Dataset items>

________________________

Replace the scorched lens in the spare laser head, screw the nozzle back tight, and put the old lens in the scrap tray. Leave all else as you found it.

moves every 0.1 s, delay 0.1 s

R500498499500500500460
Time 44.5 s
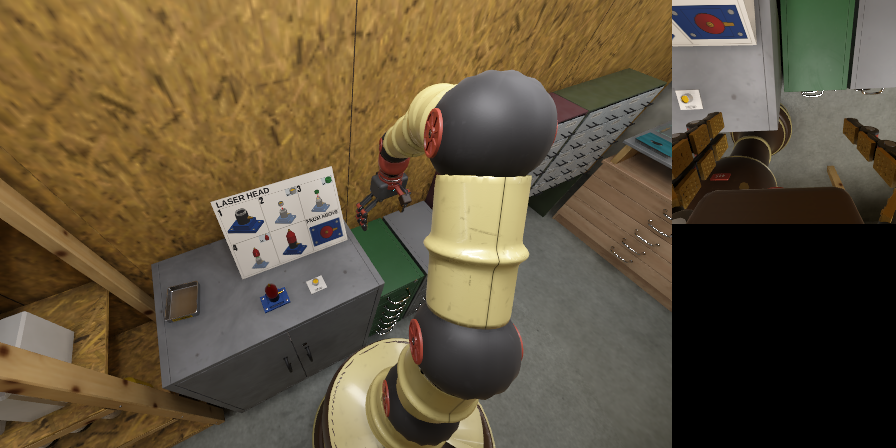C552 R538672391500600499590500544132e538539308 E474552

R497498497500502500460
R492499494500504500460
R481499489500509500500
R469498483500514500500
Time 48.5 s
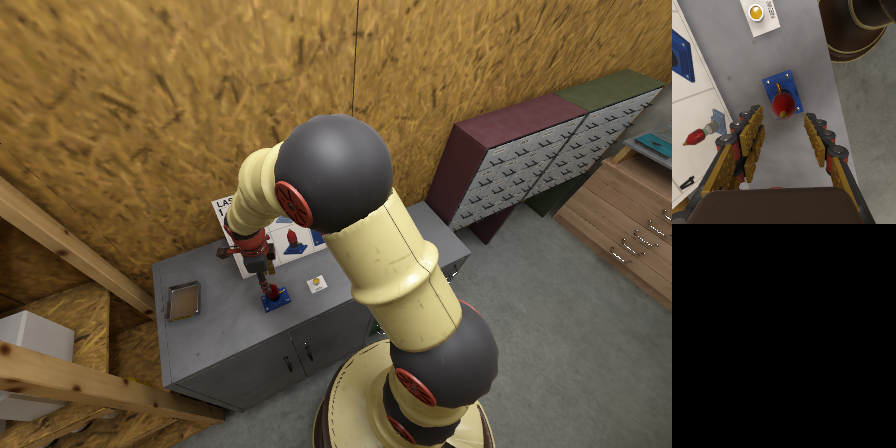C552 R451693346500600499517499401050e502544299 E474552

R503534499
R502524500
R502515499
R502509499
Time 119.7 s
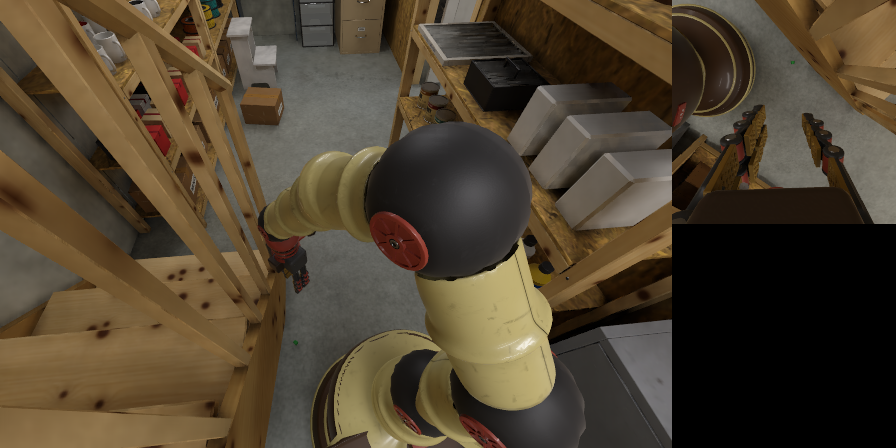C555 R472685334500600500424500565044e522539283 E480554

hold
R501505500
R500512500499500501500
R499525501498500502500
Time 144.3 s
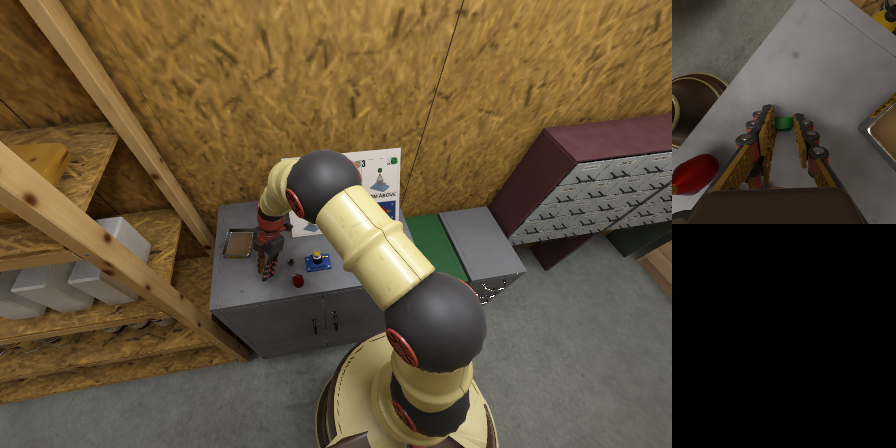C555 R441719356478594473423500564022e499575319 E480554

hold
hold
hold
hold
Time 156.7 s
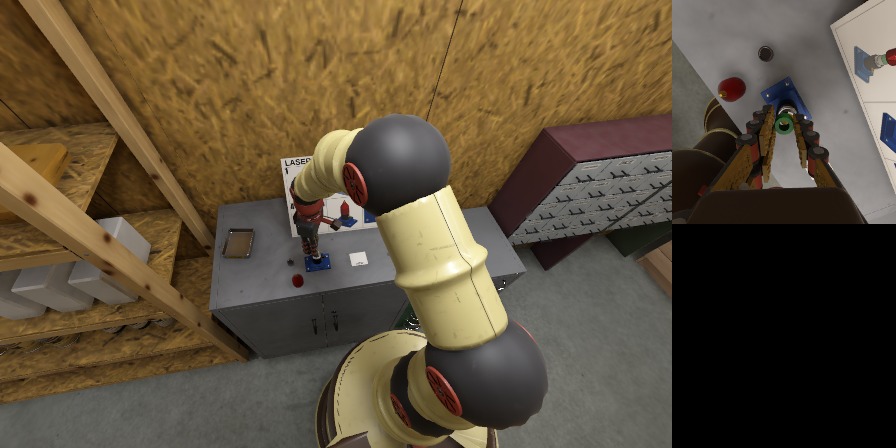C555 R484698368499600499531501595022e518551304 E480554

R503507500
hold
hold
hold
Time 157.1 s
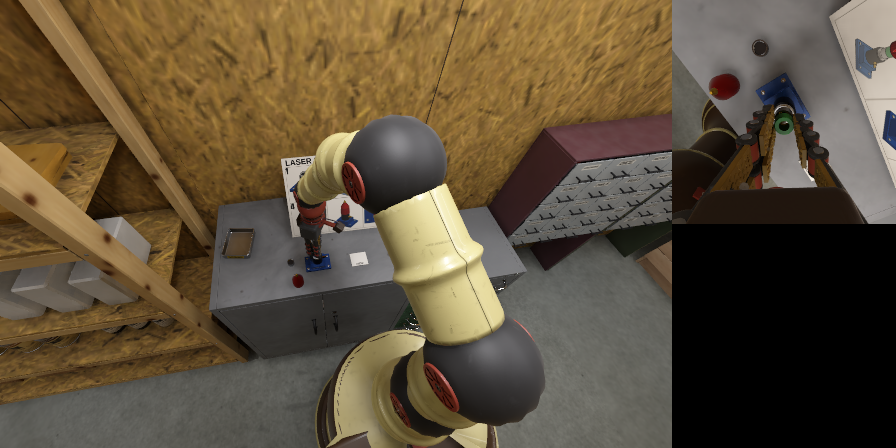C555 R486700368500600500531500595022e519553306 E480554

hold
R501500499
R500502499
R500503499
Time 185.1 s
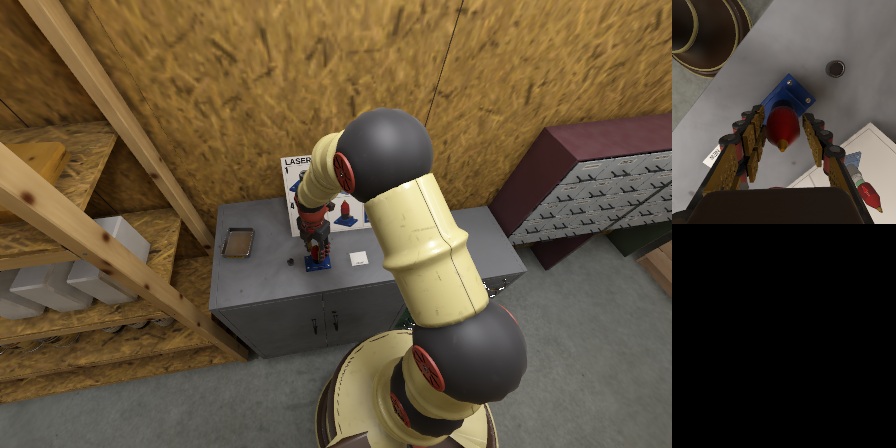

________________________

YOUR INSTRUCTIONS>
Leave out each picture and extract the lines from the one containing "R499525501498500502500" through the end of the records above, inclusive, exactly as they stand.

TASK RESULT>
R499525501498500502500
Time 144.3 s
C555 R441719356478594473423500564022e499575319 E480554

hold
hold
hold
hold
Time 156.7 s
C555 R484698368499600499531501595022e518551304 E480554

R503507500
hold
hold
hold
Time 157.1 s
C555 R486700368500600500531500595022e519553306 E480554

hold
R501500499
R500502499
R500503499
Time 185.1 s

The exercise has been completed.